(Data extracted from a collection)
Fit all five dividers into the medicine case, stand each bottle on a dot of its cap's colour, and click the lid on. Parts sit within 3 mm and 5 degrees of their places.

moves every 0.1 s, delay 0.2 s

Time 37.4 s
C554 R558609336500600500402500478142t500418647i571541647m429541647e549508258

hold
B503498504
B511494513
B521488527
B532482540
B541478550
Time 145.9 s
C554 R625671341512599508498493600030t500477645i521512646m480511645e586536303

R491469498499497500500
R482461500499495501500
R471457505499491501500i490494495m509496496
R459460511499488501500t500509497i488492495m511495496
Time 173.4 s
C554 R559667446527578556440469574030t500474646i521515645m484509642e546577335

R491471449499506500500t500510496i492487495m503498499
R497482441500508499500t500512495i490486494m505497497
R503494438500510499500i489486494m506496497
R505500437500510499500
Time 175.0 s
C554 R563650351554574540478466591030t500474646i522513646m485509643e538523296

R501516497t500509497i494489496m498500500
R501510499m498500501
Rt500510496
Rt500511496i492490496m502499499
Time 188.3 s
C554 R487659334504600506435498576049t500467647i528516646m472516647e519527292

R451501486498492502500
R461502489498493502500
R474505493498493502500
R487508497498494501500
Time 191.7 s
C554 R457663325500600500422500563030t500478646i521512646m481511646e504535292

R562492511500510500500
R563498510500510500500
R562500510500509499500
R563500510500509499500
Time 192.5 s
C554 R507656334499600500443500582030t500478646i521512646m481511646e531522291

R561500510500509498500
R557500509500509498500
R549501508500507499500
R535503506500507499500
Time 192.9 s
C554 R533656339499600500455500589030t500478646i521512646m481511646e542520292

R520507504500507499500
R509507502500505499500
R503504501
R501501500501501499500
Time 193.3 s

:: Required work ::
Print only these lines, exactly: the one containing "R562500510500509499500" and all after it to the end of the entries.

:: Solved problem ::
R562500510500509499500
R563500510500509499500
Time 192.5 s
C554 R507656334499600500443500582030t500478646i521512646m481511646e531522291

R561500510500509498500
R557500509500509498500
R549501508500507499500
R535503506500507499500
Time 192.9 s
C554 R533656339499600500455500589030t500478646i521512646m481511646e542520292

R520507504500507499500
R509507502500505499500
R503504501
R501501500501501499500
Time 193.3 s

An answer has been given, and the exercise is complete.